229056 Rediscovering Lost Journals of the Early Twentieth Century Socialist Dentists: How Radical Became Mainstream

Sunday, November 7, 2010

Sam A. Merabi, DMD, MPH , Oral Health Policy and Epidemiology, Harvard University School of Dental Medicine, Worcester, MA
Robert McGreevey, PhD , Department of History, The College of New Jersey, Ardmore, PA
Current mainstream political movements in the profession of dentistry advocate conservative views in present discussions of healthcare. However, this paper recovers the history of the organized socialist movement in the dental profession during the early twentieth century through recently rediscovered publications that have been virtually lost to the history of the American dentistry and healthcare. These journals advocate for national policy changes in the dental field including increased access to oral health and state regulation of the profession, arguing that such changes would be socially just. An analysis of these forgotten journals within the context of the present day profession of dentistry reveals how the profession has incorporated many of these historically left-wing policies into their mainstream and right-wing agendas.

The rediscovery of the The Progressive Dentist, a monthly publication of the Dentists Study Chapter of the Intercollegiate Socialist Society, brings to light lost political discussions in oral health just prior to World War I. These perspectives will be compared to current regulations and policies in the field of dentistry.

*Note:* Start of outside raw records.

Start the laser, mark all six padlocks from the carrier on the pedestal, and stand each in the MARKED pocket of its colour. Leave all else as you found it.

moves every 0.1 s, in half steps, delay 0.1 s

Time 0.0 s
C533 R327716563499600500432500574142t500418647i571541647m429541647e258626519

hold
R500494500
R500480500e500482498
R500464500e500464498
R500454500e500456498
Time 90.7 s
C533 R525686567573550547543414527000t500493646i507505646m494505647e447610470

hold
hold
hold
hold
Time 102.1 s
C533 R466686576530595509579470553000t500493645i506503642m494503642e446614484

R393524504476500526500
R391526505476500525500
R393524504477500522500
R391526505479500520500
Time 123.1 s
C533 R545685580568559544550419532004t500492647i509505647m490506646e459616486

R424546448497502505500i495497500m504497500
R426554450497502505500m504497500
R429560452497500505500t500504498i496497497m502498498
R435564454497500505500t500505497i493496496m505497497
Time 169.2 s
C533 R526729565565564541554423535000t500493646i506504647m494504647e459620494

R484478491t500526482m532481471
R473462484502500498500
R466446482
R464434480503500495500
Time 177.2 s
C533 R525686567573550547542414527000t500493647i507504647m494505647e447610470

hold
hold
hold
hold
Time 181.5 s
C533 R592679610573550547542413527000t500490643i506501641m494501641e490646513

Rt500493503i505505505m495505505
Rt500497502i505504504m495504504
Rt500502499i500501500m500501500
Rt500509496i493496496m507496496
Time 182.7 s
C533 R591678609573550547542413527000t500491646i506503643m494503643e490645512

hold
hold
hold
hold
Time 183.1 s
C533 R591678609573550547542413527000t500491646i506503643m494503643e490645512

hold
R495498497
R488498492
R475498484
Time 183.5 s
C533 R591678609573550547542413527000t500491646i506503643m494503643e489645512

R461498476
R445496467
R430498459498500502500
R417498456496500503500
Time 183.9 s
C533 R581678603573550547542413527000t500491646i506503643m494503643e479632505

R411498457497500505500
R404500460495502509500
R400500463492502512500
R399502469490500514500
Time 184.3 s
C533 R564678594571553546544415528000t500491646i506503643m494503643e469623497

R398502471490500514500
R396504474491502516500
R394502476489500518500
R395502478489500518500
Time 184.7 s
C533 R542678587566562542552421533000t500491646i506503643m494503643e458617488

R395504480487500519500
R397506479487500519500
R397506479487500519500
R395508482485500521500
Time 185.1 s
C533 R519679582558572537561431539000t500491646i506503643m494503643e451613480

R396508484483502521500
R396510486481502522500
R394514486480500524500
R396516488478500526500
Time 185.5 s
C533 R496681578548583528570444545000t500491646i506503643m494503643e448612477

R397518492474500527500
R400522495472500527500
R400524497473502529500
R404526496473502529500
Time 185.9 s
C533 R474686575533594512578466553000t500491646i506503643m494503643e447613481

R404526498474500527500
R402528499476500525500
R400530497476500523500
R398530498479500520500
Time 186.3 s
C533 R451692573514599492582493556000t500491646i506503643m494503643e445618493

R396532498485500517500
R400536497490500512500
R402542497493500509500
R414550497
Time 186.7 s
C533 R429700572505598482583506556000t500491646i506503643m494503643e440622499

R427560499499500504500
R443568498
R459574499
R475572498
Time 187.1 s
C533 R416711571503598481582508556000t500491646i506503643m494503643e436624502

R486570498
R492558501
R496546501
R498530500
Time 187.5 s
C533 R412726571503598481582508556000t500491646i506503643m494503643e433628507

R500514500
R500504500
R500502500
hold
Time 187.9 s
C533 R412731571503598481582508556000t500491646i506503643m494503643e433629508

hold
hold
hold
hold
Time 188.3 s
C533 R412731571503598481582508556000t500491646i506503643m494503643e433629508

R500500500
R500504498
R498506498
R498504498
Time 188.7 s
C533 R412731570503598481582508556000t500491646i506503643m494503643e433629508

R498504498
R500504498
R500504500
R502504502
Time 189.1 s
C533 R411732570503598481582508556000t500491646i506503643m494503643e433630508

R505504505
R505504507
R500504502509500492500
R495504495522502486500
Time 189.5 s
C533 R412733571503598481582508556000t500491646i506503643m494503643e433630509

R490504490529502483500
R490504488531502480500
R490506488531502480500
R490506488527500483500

While critics dismissed these ideas as radical in the 1910s, improved access to care and standardized professional practices later became an accepted mainstream practice. The case of The Progressive Dentist illuminates a larger historical process whereby political ideas at the margins of political discourse have sometimes entered the mainstream. This paper not only speaks directly to the conference theme of social justice, but to larger political debates today as those calling for universal healthcare are demonized as “Bolsheviks” by critics.

Learning Areas:
Provision of health care to the public
Public health or related laws, regulations, standards, or guidelines
Public health or related public policy

Learning Objectives:
1) Identify an organized Socialist dentist society previously unmentioned in dental or medical history. 2)Describe publications of The Progressive Dentist, published 1912-14. 3)Analyze and compare the views of the socialist dental movement with the current mainstream landscape of dentistry, almost 100 years later.

Keywords: Social Justice, Oral Health

Presenting author's disclosure statement:

Qualified on the content I am responsible for because: As a dentist and public health researcher, I have rediscovered read the Progressive Dentists and will the first presentation or mention of them since their publication. I have researched the history of social medicine in the past century and the current political climate in the field of dentistry.
Any relevant financial relationships? No

I agree to comply with the American Public Health Association Conflict of Interest and Commercial Support Guidelines, and to disclose to the participants any off-label or experimental uses of a commercial product or service discussed in my presentation.